Liverpool Law School
Deborah.Lawson@liverpool.ac.uk
Biography
Deborah obtained her LLM in International Human Rights Law from the Irish Centre for Human Rights, National University of Ireland, Galway, in 2017. She became a PhD candidate and Graduate Teaching Fellow at the School of Law and Social Justice, University of Liverpool, in September 2019. She is an active member of and administrator for the European Children’s Rights Unit. Deborah is currently engaged as a research assistant on the School of Law’s ‘International Strategic Litigation Network’ project (children’s rights strand) and is supporting the development of the online series ‘Children in Theory: Theoretical Methods and Approaches for the Study of Childhood’.
Research
Deborah’s research focuses on children’s human rights law and its applicability and effectiveness for children from Indigenous, ethnic minority or marginalised groups.

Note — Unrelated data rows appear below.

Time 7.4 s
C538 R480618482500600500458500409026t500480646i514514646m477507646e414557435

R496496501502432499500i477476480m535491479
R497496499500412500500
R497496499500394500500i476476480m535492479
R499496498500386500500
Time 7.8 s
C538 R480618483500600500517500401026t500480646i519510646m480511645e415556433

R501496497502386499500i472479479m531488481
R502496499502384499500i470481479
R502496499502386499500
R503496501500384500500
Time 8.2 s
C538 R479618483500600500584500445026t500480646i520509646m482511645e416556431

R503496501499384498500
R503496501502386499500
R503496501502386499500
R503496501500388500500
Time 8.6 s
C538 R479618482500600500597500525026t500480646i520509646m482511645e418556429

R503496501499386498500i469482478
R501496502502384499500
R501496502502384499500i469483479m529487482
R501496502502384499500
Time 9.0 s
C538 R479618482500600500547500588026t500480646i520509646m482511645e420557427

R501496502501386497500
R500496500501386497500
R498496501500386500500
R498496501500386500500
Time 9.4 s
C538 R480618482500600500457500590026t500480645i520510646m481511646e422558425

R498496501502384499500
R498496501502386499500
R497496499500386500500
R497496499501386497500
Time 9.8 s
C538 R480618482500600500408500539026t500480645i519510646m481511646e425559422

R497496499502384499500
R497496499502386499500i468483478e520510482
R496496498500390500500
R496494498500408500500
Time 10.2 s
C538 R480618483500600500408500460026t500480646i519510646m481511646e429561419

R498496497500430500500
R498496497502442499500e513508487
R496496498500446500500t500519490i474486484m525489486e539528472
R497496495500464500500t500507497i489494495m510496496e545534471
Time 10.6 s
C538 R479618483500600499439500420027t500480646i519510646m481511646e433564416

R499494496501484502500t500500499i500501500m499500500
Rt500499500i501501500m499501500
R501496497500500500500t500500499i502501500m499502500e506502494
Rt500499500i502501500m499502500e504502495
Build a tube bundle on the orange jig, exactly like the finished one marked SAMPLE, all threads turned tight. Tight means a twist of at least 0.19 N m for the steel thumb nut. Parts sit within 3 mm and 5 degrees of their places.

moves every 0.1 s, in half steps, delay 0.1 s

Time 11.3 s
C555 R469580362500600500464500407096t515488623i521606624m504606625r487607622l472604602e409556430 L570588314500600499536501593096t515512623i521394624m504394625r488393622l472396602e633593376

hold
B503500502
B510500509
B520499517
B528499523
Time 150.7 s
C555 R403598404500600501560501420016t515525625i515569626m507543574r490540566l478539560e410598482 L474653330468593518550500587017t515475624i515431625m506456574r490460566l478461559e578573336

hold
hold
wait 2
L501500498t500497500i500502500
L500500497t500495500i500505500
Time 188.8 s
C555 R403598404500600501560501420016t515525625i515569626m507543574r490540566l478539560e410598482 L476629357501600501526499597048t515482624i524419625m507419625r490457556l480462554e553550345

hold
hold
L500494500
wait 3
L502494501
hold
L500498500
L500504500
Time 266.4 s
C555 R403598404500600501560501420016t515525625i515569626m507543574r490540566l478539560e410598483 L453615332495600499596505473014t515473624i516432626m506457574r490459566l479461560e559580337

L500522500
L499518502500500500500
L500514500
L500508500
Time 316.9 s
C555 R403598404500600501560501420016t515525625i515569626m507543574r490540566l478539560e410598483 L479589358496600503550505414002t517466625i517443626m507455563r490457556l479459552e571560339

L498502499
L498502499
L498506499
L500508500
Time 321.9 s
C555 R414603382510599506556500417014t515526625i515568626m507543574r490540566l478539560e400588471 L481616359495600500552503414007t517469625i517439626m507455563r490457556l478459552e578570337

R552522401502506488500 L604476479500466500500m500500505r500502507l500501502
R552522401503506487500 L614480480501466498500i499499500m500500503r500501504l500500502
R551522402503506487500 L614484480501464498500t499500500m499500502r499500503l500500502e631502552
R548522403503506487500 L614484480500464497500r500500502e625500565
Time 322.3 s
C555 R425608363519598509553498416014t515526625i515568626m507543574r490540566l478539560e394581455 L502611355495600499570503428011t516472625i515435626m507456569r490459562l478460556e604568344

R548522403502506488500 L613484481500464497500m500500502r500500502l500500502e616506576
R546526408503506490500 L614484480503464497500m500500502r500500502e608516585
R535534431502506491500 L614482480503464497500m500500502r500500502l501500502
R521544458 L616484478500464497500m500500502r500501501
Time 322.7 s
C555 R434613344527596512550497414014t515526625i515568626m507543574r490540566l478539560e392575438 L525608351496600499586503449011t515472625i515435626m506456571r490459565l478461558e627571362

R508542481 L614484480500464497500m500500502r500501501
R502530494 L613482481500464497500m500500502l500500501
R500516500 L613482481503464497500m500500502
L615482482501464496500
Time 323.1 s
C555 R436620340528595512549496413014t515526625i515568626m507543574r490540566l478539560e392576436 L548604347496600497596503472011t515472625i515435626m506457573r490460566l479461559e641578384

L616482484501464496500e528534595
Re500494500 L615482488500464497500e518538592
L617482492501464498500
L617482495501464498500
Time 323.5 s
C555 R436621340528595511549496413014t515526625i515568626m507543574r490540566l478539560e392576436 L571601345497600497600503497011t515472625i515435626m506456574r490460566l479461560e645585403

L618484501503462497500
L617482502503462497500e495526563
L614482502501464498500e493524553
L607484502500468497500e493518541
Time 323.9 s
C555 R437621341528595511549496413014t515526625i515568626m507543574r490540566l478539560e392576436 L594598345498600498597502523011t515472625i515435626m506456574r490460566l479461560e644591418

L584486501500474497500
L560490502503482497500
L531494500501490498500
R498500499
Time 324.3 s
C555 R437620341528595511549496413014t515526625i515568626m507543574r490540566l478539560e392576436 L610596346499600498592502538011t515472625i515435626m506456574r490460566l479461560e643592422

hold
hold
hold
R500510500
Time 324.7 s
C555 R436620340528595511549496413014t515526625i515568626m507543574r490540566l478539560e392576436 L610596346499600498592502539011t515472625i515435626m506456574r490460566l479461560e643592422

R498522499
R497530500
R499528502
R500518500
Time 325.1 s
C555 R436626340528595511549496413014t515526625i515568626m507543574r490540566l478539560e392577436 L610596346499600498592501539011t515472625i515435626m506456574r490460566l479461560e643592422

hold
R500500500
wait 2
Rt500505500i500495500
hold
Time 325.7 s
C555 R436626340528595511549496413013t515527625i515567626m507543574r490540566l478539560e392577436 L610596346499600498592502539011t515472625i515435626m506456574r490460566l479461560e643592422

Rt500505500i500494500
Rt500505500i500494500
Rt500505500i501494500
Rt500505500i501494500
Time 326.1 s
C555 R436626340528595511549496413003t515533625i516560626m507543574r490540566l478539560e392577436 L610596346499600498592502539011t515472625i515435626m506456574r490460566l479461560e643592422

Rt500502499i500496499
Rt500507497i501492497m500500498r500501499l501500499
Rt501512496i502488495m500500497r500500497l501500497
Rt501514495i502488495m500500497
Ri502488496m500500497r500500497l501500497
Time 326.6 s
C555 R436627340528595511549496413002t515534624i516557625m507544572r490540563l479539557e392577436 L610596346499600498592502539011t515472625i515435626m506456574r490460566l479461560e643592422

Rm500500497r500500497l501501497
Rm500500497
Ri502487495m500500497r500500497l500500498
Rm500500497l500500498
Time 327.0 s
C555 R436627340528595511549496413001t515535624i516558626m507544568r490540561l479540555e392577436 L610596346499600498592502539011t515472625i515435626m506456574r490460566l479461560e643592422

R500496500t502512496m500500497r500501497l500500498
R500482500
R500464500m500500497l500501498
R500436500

She has a particular interest in theories on structural and systemic forms of violence and whether these have the potential to explain the impaired implementation of a spectrum of children’s rights.
Working thesis title
Article 19 UNCRC – Balancing Protection, Understanding Violence: Indigenous Child Protection in Colonial Settler States
Dates of study
PhD Start Date: September 2019
PhD Completion Date: September 2023
Supervisors
Professor Helen Stalford (Liverpool Law School), Professor Padraig McAuliffe (Liverpool Law School) and Dr Aoife Daly (University College Cork)
Research Summary
Deborah’s research concerns Article 19 of the UN Convention on the Rights of the Child and Indigenous children’s rights to be free from all forms of violence in settler colony states. She asks if this provision has the potential to engage with forms of structural violence and harms which specifically affect children from collective and cultural groups.